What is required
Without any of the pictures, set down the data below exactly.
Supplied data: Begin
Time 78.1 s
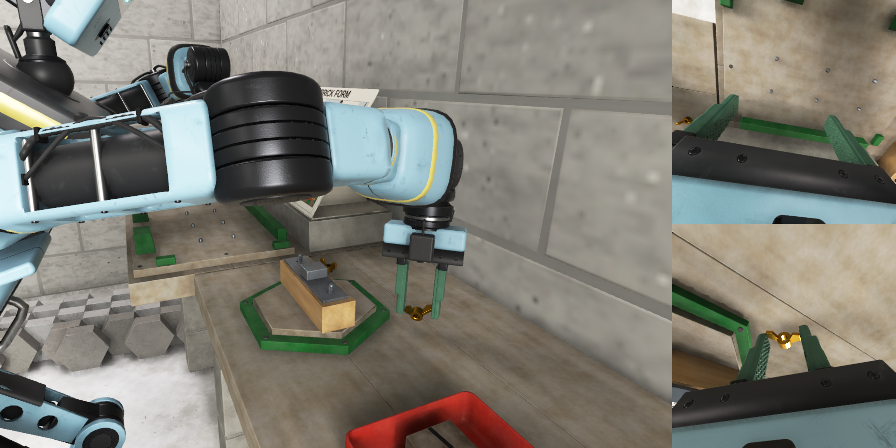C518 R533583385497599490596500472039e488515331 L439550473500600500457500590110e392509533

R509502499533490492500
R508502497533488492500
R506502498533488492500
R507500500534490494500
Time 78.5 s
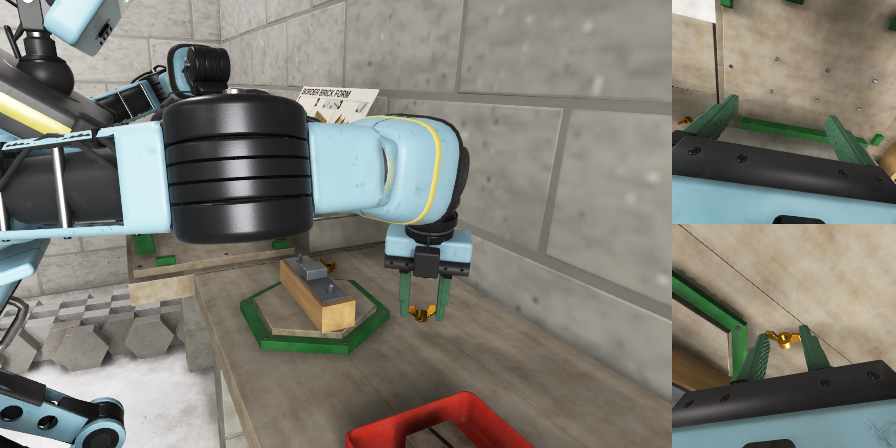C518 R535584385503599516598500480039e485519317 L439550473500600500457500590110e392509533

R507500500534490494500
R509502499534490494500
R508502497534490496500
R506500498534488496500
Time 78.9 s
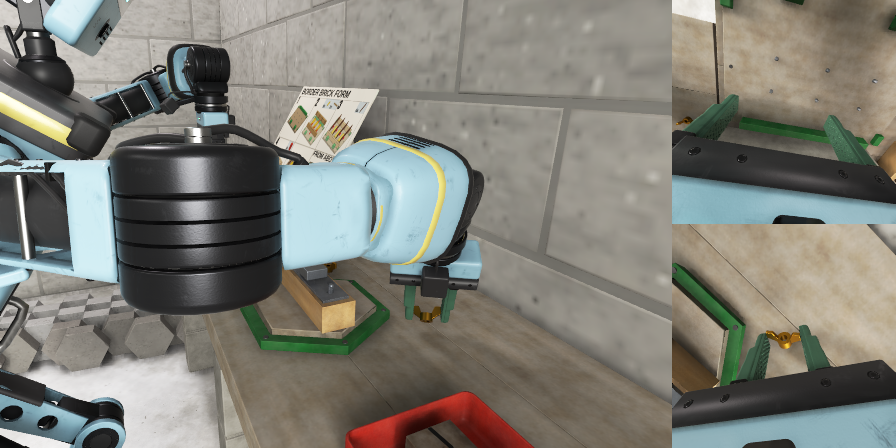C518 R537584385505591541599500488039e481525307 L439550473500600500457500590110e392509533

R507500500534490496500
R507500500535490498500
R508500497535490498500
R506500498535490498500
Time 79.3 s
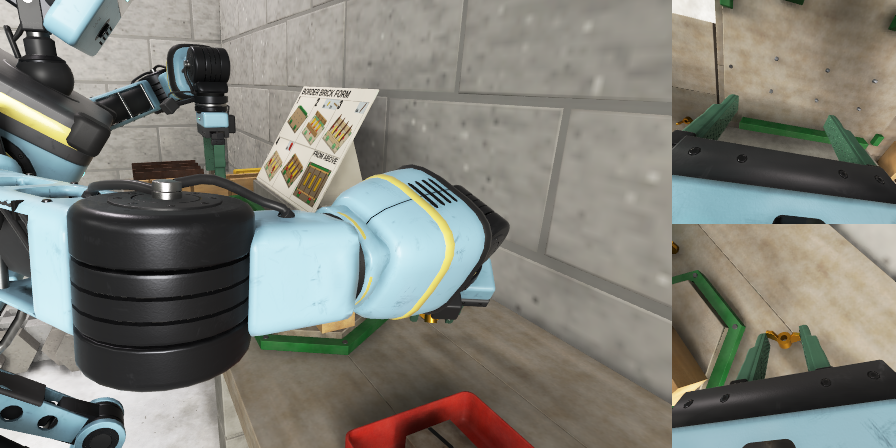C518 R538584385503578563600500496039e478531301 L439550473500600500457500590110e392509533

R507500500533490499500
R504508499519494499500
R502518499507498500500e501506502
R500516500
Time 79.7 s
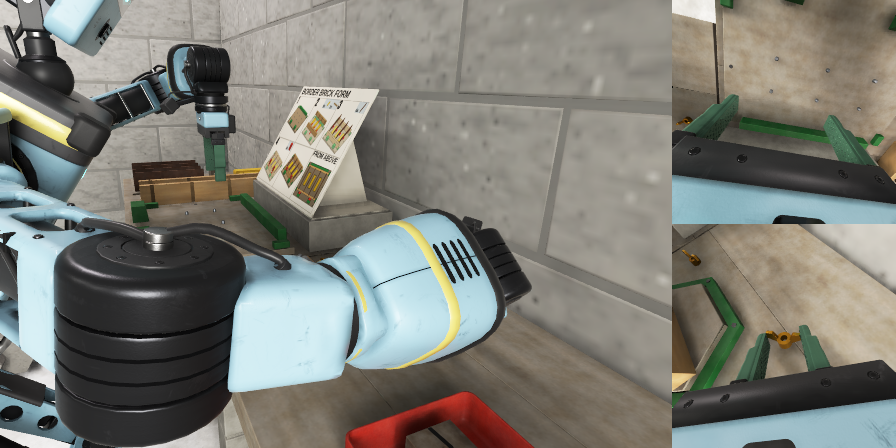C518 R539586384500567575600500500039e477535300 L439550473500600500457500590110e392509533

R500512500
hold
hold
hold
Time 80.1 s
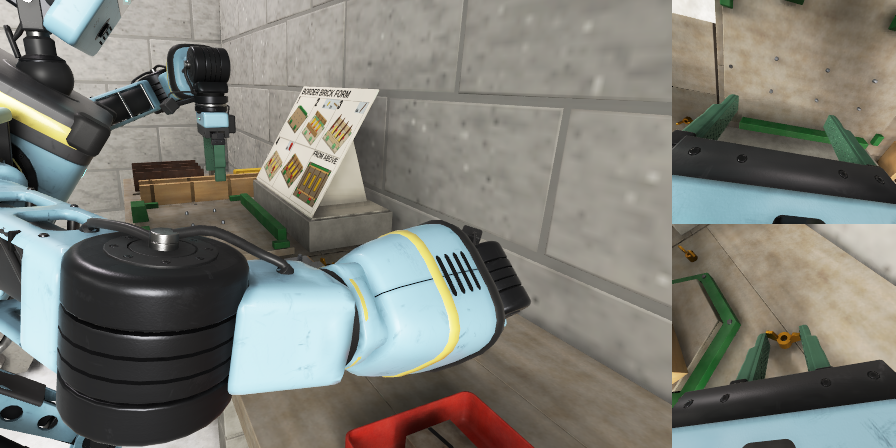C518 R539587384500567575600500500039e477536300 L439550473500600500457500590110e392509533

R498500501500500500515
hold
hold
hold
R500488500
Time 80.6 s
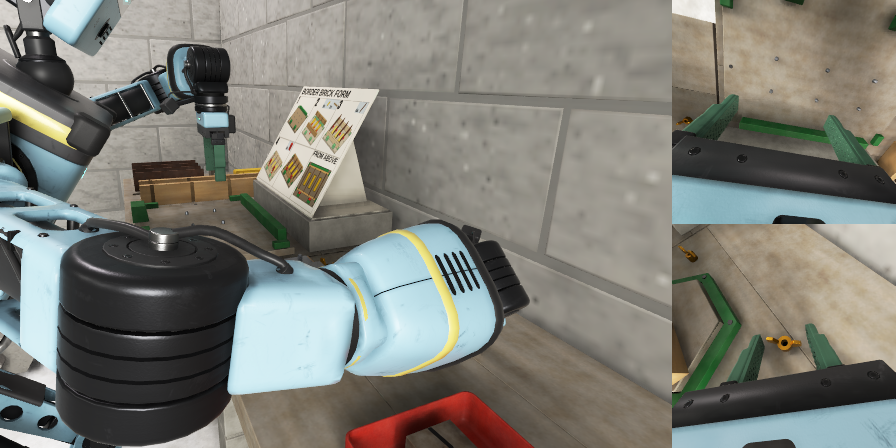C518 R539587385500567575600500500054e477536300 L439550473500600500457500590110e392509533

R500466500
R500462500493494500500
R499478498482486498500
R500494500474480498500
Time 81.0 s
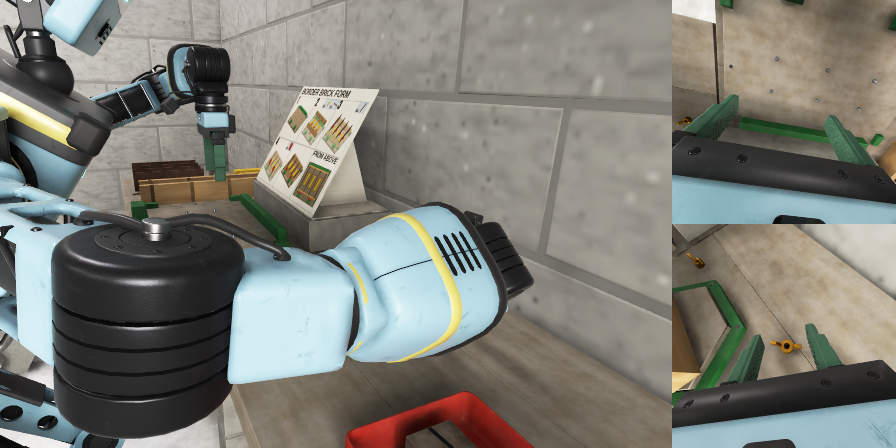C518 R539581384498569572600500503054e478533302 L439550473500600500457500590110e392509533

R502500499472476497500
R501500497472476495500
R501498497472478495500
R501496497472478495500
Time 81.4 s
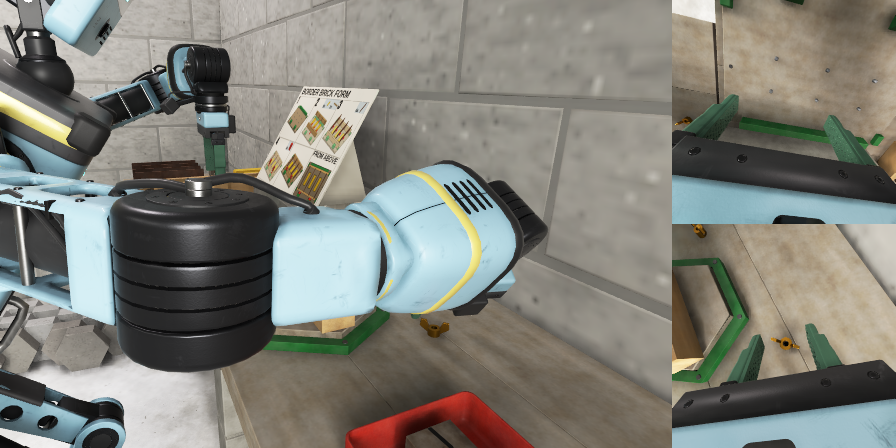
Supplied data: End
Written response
Time 78.1 s
C518 R533583385497599490596500472039e488515331 L439550473500600500457500590110e392509533

R509502499533490492500
R508502497533488492500
R506502498533488492500
R507500500534490494500
Time 78.5 s
C518 R535584385503599516598500480039e485519317 L439550473500600500457500590110e392509533

R507500500534490494500
R509502499534490494500
R508502497534490496500
R506500498534488496500
Time 78.9 s
C518 R537584385505591541599500488039e481525307 L439550473500600500457500590110e392509533

R507500500534490496500
R507500500535490498500
R508500497535490498500
R506500498535490498500
Time 79.3 s
C518 R538584385503578563600500496039e478531301 L439550473500600500457500590110e392509533

R507500500533490499500
R504508499519494499500
R502518499507498500500e501506502
R500516500
Time 79.7 s
C518 R539586384500567575600500500039e477535300 L439550473500600500457500590110e392509533

R500512500
hold
hold
hold
Time 80.1 s
C518 R539587384500567575600500500039e477536300 L439550473500600500457500590110e392509533

R498500501500500500515
hold
hold
hold
R500488500
Time 80.6 s
C518 R539587385500567575600500500054e477536300 L439550473500600500457500590110e392509533

R500466500
R500462500493494500500
R499478498482486498500
R500494500474480498500
Time 81.0 s
C518 R539581384498569572600500503054e478533302 L439550473500600500457500590110e392509533

R502500499472476497500
R501500497472476495500
R501498497472478495500
R501496497472478495500
Time 81.4 s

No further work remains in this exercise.